# PR #7364 完整报告

- 仓库：`PaddlePaddle/FastDeploy`
- 标题：[BugFix][PD Disaggregation][KVCache] Fix low cache hit rate in PD split (disaggregation) scenario
- 合并时间：2026-04-14 16:15
- 原文链接：http://prhub.com.cn/PaddlePaddle/FastDeploy/pull/7364

---

# 执行摘要
本次 PR 修复了 PD 分离（disaggregation）场景下 prefill 节点未及时更新 prefix cache 命中信息导致的低命中率问题，通过在调度器的 `preallocate_resource_in_p` 方法中主动调用 `update_cache_blocks` 并调整角色排除逻辑，确保 cache 状态正确同步。变更直接影响 PD 分离模式的推理性能，但参数选择争议未解决可能遗留 cache 状态不一致风险。

# 功能与动机
在 PD 分离场景中，prefill 节点负责处理 prompt 的预填充，但成功分配 GPU block 后未更新 prefix cache 的命中信息，导致已命中的 cache 无法被正确记录，命中率异常偏低，影响推理性能。PR body 明确指出：“prefill 节点在通过 `_allocate_gpu_blocks` 成功分配 block 后，没有调用 `update_cache_blocks` 更新 cache block 状态，导致已命中的 prefix cache 无法被正确记录”。

# 实现拆解
仅修改 `fastdeploy/engine/sched/resource_manager_v1.py` 文件，包含两处关键改动：
1. **调整 `_allocate_decode_and_extend` 中的角色排除逻辑**：
   ```python
   if (
       self.config.cache_config.enable_prefix_caching
       and self.config.scheduler_config.splitwise_role != "decode"
       and self.config.scheduler_config.splitwise_role != "prefill"  # 新增排除prefill
   ):
   ```
 避免 prefill 节点在 `_free_blocks_when_stop` 中重复更新 cache block 状态。

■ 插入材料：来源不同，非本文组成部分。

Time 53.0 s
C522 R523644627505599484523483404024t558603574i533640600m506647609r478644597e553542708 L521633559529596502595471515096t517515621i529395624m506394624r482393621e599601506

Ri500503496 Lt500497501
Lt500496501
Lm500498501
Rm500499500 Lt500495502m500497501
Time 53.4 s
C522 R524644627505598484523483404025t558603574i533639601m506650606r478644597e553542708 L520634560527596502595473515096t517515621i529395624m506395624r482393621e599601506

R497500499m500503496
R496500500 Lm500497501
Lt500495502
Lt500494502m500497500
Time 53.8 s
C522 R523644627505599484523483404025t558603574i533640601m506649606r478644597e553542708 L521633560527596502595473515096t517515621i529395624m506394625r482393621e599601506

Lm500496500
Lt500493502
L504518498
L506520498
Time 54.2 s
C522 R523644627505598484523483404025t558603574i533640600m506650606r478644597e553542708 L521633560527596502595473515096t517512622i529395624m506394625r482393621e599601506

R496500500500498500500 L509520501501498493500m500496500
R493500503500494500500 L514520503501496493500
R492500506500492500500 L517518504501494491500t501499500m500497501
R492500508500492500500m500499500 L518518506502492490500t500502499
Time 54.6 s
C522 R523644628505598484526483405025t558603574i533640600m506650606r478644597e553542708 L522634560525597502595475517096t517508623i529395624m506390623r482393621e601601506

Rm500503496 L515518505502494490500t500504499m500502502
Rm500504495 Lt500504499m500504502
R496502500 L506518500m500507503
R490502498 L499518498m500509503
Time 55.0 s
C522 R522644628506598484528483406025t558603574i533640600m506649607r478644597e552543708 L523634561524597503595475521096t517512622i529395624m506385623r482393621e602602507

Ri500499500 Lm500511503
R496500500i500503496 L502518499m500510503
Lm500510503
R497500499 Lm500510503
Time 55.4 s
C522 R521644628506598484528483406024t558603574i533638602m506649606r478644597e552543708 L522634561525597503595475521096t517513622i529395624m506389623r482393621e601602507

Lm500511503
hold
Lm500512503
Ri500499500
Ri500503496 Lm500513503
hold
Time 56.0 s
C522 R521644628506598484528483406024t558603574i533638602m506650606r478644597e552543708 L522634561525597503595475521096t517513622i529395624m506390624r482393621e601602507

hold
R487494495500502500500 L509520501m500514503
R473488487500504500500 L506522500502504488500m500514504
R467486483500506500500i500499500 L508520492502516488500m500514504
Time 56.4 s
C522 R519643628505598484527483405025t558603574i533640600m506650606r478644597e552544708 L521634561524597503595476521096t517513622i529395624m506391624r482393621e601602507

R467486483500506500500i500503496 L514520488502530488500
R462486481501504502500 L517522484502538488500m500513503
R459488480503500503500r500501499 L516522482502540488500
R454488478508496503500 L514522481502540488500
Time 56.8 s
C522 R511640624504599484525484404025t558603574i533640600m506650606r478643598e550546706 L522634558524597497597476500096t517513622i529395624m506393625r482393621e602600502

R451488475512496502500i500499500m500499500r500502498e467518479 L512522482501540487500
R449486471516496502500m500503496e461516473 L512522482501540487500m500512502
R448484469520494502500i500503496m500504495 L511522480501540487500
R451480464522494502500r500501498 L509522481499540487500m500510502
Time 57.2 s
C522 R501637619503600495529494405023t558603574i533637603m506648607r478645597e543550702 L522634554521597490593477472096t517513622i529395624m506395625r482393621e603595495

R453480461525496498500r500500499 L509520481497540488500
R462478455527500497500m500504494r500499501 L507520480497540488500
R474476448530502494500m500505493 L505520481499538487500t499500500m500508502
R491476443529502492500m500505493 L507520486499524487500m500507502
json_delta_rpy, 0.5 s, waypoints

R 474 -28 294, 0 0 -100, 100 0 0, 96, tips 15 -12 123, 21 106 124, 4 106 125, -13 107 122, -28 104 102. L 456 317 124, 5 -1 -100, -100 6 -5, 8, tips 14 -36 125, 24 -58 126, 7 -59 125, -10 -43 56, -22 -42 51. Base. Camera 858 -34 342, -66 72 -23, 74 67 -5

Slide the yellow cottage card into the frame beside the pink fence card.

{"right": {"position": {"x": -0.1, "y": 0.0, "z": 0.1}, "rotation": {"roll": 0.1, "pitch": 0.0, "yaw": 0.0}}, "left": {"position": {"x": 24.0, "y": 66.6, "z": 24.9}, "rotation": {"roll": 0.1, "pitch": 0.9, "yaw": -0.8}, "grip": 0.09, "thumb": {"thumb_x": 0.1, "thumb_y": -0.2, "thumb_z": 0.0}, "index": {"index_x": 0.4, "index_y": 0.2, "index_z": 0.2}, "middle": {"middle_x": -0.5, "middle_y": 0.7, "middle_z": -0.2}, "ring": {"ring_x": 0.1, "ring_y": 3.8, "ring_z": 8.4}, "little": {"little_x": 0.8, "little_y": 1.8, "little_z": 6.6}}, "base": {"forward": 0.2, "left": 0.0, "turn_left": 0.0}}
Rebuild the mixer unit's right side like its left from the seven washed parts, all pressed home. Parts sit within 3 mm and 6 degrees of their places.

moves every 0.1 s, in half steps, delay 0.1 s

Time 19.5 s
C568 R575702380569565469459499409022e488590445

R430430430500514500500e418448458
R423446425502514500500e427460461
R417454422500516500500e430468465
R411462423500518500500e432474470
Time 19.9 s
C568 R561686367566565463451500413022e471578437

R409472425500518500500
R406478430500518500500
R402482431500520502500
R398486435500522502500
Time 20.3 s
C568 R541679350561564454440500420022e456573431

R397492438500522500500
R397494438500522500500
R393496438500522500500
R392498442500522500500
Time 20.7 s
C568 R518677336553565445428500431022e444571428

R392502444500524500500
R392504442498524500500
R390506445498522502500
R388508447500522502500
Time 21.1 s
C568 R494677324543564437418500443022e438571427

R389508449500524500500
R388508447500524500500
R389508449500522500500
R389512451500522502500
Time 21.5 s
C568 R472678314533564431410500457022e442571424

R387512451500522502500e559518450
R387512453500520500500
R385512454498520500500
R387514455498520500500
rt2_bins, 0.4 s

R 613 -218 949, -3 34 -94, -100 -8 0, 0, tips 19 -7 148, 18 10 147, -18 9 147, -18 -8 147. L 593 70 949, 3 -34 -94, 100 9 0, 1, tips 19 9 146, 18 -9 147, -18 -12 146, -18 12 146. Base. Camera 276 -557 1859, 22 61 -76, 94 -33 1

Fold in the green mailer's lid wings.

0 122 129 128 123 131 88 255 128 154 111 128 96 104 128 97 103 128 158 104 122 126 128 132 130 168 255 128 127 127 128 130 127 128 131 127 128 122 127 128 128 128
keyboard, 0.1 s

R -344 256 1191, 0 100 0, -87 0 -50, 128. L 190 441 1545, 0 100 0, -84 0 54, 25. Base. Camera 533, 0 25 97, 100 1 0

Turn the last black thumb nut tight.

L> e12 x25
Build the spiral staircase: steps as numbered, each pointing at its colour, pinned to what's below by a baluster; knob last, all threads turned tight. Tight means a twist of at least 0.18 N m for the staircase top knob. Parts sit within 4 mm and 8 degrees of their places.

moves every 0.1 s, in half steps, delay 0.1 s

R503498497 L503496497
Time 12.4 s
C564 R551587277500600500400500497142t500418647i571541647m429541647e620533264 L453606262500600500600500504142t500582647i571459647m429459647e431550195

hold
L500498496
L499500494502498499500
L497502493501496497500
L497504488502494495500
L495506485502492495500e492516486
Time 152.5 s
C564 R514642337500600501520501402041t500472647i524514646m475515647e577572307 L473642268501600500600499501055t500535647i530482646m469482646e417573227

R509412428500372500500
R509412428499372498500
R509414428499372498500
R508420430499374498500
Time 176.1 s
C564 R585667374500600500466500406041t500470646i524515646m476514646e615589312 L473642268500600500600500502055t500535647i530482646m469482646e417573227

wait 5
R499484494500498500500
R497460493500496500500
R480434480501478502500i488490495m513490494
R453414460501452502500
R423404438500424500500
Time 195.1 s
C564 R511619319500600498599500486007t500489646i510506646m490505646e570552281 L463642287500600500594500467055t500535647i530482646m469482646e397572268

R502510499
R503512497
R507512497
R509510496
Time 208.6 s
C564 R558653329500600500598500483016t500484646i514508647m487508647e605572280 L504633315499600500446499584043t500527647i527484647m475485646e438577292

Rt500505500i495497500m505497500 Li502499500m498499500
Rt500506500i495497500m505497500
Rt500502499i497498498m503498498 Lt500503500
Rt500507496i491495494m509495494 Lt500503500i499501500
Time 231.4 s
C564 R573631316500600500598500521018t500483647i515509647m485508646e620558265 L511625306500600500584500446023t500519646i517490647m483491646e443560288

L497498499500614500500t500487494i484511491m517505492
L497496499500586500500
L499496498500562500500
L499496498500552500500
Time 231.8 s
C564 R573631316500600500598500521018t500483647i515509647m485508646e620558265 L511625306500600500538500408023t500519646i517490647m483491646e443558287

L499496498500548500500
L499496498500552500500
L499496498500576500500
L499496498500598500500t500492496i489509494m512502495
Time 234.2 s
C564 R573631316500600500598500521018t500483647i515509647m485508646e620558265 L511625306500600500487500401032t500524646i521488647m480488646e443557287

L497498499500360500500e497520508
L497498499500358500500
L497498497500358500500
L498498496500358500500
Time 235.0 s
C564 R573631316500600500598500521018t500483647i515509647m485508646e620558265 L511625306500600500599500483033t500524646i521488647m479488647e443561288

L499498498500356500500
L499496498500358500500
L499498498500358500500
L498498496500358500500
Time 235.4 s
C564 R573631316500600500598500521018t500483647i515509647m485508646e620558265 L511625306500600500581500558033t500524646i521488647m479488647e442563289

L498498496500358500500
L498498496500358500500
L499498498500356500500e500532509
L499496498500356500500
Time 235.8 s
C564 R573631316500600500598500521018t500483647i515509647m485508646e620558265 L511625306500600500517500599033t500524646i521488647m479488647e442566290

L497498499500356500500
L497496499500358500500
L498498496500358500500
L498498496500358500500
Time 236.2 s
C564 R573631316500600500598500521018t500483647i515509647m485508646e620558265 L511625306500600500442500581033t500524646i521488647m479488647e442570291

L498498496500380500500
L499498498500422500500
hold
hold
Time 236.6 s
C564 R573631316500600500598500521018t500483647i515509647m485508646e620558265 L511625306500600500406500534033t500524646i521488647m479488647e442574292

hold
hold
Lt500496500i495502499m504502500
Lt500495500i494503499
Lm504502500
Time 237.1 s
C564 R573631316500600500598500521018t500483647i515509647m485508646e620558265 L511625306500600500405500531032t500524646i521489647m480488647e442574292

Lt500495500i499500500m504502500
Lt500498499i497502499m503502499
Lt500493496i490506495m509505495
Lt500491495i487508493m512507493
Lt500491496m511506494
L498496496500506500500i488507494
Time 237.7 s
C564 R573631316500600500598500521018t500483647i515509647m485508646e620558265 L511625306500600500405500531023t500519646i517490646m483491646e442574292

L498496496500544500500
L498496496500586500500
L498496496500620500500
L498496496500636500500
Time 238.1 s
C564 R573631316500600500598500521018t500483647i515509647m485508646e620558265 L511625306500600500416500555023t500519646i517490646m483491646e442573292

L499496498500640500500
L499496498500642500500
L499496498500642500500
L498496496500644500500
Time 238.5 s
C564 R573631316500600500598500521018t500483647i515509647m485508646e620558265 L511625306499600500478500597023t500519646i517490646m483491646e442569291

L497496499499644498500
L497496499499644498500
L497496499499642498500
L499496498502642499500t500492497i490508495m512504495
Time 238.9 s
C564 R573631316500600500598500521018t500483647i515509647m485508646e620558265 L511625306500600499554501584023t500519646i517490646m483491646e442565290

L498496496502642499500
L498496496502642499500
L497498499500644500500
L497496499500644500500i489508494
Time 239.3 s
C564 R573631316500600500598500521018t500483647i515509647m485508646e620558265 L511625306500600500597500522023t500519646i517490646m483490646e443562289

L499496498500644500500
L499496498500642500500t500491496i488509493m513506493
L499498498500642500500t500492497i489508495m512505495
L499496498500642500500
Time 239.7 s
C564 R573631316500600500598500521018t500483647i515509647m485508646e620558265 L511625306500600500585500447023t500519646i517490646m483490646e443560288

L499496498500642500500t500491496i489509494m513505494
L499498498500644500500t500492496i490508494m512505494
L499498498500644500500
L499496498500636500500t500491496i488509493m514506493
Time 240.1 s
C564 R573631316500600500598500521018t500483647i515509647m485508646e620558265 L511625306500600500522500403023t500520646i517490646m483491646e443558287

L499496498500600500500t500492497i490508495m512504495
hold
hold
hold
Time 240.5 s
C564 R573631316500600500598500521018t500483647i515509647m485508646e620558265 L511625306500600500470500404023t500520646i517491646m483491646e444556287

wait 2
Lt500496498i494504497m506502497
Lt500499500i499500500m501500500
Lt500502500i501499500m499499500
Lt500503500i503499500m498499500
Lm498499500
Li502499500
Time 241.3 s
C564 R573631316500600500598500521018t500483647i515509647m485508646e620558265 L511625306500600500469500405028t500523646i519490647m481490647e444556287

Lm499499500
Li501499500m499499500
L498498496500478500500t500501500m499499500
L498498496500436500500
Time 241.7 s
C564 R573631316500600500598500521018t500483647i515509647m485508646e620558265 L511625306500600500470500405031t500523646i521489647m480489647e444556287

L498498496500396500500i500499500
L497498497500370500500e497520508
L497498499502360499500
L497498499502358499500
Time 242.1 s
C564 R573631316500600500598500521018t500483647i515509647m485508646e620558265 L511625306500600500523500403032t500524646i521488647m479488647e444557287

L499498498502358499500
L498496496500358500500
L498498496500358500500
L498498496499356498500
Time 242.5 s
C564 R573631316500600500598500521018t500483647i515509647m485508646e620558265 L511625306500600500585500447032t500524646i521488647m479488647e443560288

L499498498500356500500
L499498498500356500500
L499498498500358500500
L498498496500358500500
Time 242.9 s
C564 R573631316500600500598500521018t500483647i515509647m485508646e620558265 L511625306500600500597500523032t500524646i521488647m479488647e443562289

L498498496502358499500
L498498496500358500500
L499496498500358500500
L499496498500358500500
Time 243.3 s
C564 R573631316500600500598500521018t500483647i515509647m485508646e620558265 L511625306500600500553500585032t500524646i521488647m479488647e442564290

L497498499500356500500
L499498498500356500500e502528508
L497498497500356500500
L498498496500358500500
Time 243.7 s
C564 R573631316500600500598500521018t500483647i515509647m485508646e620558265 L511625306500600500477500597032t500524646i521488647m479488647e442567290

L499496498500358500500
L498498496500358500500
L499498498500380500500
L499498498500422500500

2. **在 `preallocate_resource_in_p` 中主动更新 cache block**：
   ```python
   self.cache_manager.update_cache_blocks(
       request, self.config.cache_config.block_size, request.need_prefill_tokens
   )
   ```
 prefill 节点分配 block 后立即调用，使用 `need_prefill_tokens` 作为已计算 token 数量。

# 评论区精华
review 中聚焦于 `update_cache_blocks` 参数选择的正确性：
- **fastdeploy-bot**指出：“使用 `request.need_prefill_tokens` 作为 `update_cache_blocks` 的第三个参数需要进一步说明 ... 当只有部分 prompt tokens 命中 cache 时，使用 `need_prefill_tokens` 可能导致 cache tree 中记录的 cached blocks 数量与实际不一致。”
- **Copilot**进一步解释：“传入 `request.need_prefill_tokens` 会让 PrefixCacheManager 认为整段 prompt 都已‘计算完成’，从而为 cache miss 部分也提前创建 radix tree 节点并绑定新分配的 GPU block... 可能造成错误复用或状态污染。”
但作者未回应这些建议，最终代码仍使用 `need_prefill_tokens`。

# 风险与影响
**风险**：
1. **cache 状态不一致**：当部分 prompt 命中 cache 时，使用 `need_prefill_tokens`（所有 prompt tokens）而非 `num_computed_tokens`（已命中 tokens）可能导致 cache tree 记录不准确。
2. **错误复用风险**：可能为未填充的 GPU block 创建 radix tree 节点，后续请求匹配到未完成的 cache。
3. **回归风险**：变更涉及调度器核心路径，但缺少单元测试（PR body 说明需端到端 PD 分离环境验证）。

**影响**：
- **正面**：修复后应显著提升 PD 分离场景的 prefix cache 命中率，改善推理性能。
- **范围**：仅影响 PD 分离模式，对非分离模式无影响。
- **用户**：透明修复，无需配置变更。

# 关联脉络
本次修复是 FastDeploy 在 PD 分离架构优化中的一环：
- PR #7241（移除 KV Cache 块数上限）同样关注 cache 利用率提升。
- PR #7299（移除 CacheManager 与 WorkerProcess 间 IPCLock）优化了 cache 相关组件交互。
- PR #7323（支持 PD 分离模式下 MTP 超重叠）同样针对 PD 分离模式进行调度优化。
这些 PR 共同反映了团队对 PD 分离场景性能的持续打磨，特别是调度器与 cache 管理器的协同优化。